What’s the connection between DSTV, Grameen phone ladies, laundromats and bathroom scales? They run on basically the same business model.
I’m not talking about the direct satellite TV that you get in the United States. I’m talking about the guys in Mercy Corps’ Local Empowerment for Peace (LEAP) program who have used seed funding to start DSTV businesses: they buy a TV, satellite dish, etc., and then charge entry fees. This worked especially well during the World Cup in Munyaka, a small community near Eldoret where few people have televisions or even electricity, but where they all love football. When we visited their location two weeks ago, they were showing a replay of one of the semi-final matches. They also had a schedule posted for the movies they’d be showing later in the day. The list included the classic Bruce Campbell horror-comedy film Evil Dead 2. I applaud their taste. But I digress…
Their business reminded me of the much-hyped Grameen Village Phone ladies. The idea is that a Grameen Bank member takes out a loan to buy a phone, and then charges other villagers to use it. When the concept made headlines a few years back, the technophiles, microfinance-philes, and gender-based development community could barely contain their collective excitement. I did a little googling to find out the status of the program, and it sounds like it’s fizzled out. The reason is obvious: as cell phones become more available to more people, fewer of them will want to rent the service. The Grameen Phone page on the program mentions that it has been replicated in Rwanda and Uganda. My own observations in those countries suggest that the market for rented phone service is rapidly shrinking (if not gone entirely). It’s the same reason why pay phones are so rare in the US these days.

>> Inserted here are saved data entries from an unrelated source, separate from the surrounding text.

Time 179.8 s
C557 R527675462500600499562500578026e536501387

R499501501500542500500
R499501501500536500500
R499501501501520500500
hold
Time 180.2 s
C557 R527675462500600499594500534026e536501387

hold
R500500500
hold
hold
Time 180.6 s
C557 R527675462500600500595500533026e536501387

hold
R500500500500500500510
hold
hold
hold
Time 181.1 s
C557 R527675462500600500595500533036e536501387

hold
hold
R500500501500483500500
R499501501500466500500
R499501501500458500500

Though both examples above are from the developing world, it’s basically the same business model as the laundromat that I used in Manhattan. Buying a washer-dryer for my tiny apartment wouldn’t have been worth the investment, so a local entrepreneur provided the service for the marginal cost of my usage, plus part of the fixed costs, plus some profit. You might say that a fitness club with treadmills, weight machines and other expensive equipment works on a similar model.

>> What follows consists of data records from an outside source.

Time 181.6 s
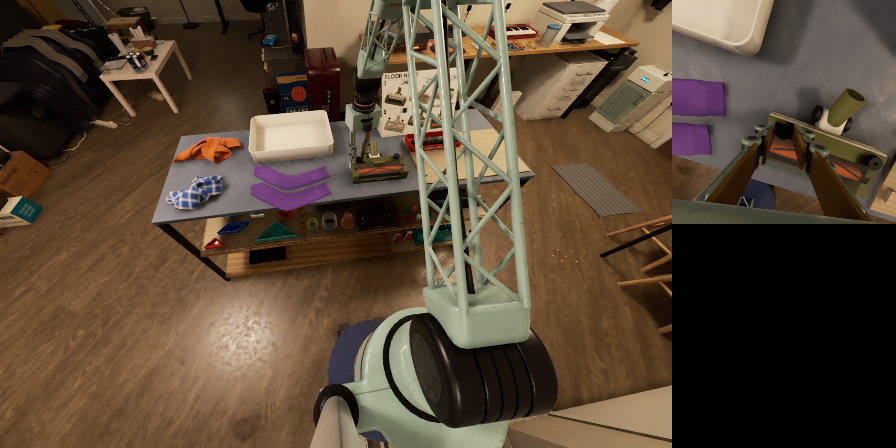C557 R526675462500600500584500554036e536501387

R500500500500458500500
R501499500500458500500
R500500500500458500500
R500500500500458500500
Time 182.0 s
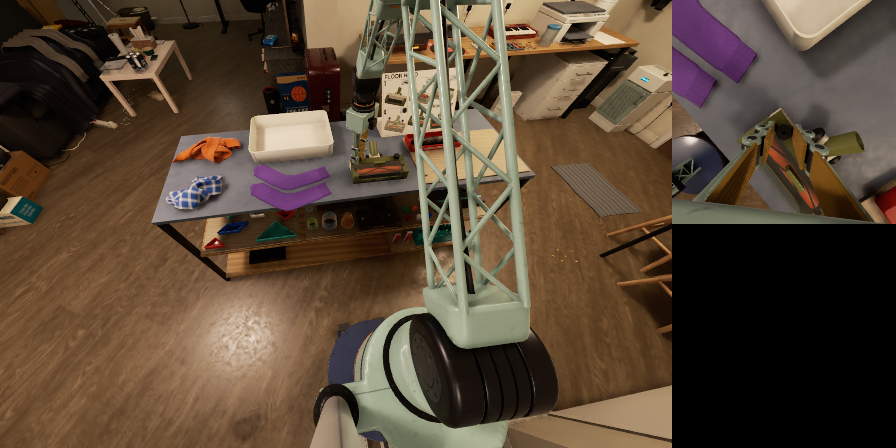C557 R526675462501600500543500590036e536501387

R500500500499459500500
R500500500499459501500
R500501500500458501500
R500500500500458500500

So what’s up with bathroom scales? In Eldoret, I’ve noticed at least 3 or 4 people who stand on the sidewalk with ordinary bathroom scales in front of them, and change in their hands. My Kenyan colleague Josiah confirmed that their business is exactly what it looks like: people pay 5 shillings (US$0.06) to weigh themselves. There must be enough demand that this is the best livelihood option for several people in a small city.

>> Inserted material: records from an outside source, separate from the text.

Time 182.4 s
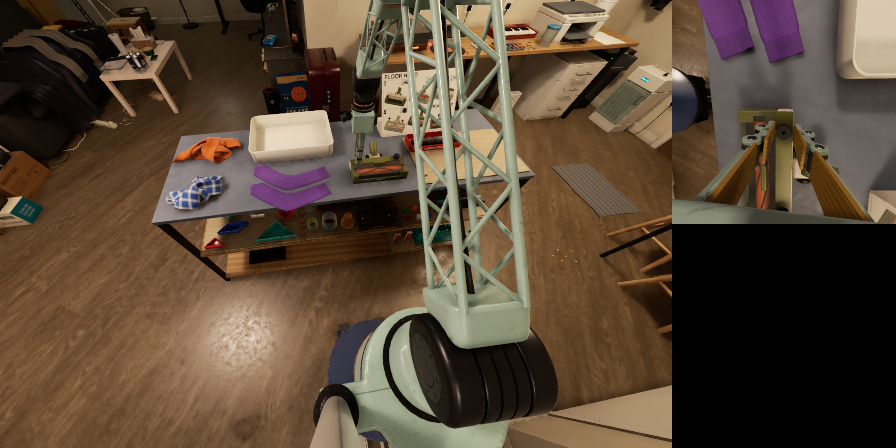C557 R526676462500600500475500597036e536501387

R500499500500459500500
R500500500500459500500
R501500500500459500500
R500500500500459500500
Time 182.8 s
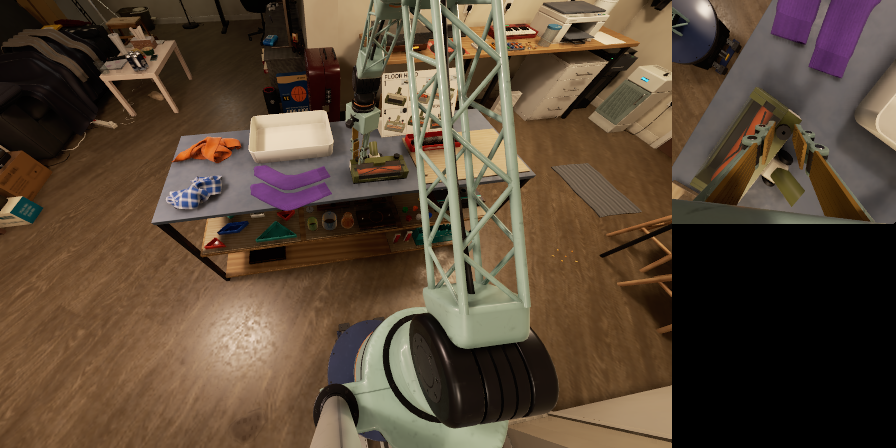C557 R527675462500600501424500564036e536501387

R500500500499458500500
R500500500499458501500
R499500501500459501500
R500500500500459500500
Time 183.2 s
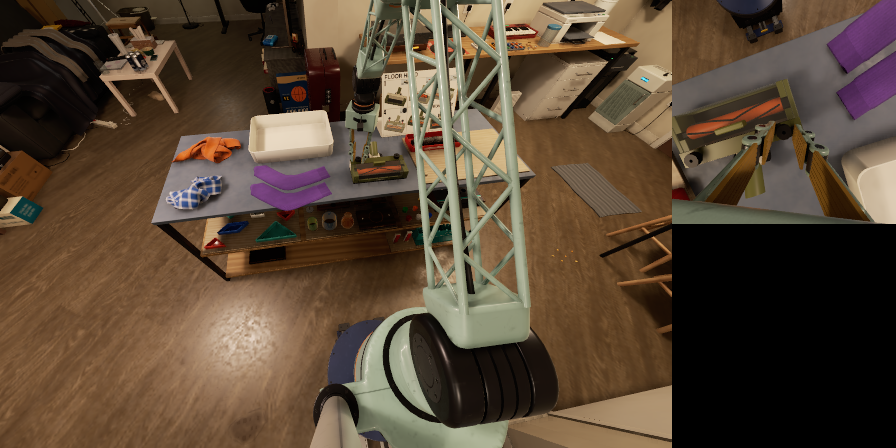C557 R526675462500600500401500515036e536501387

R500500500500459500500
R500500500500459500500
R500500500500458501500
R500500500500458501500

Grameen has demonstrated that these sorts of businesses can be successful, but that their success may be fleeting. As a community develops and households become more affluent, they will want access to services like telecommunications and satellite television before they can afford the capital costs. That creates a business opportunity. But as incomes rise further, the opportunity begins to close. You see that with laundromats too: Americans who own their homes or who live in luxury apartments typically have their own washer-dryer. Ditto for internet cafes, which become less relevant in communities with personal computers and home internet connections.
I’m curious if there’s a term for this kind of business strategy, and if there are any analytical frameworks for it. How can entrepreneurs see these opportunities coming, capitalize on them, and then shift to new businesses as the moment passes? Does the idea of planned obsolescence apply to business models as well as products? And what would be the implications of that for the broader development process?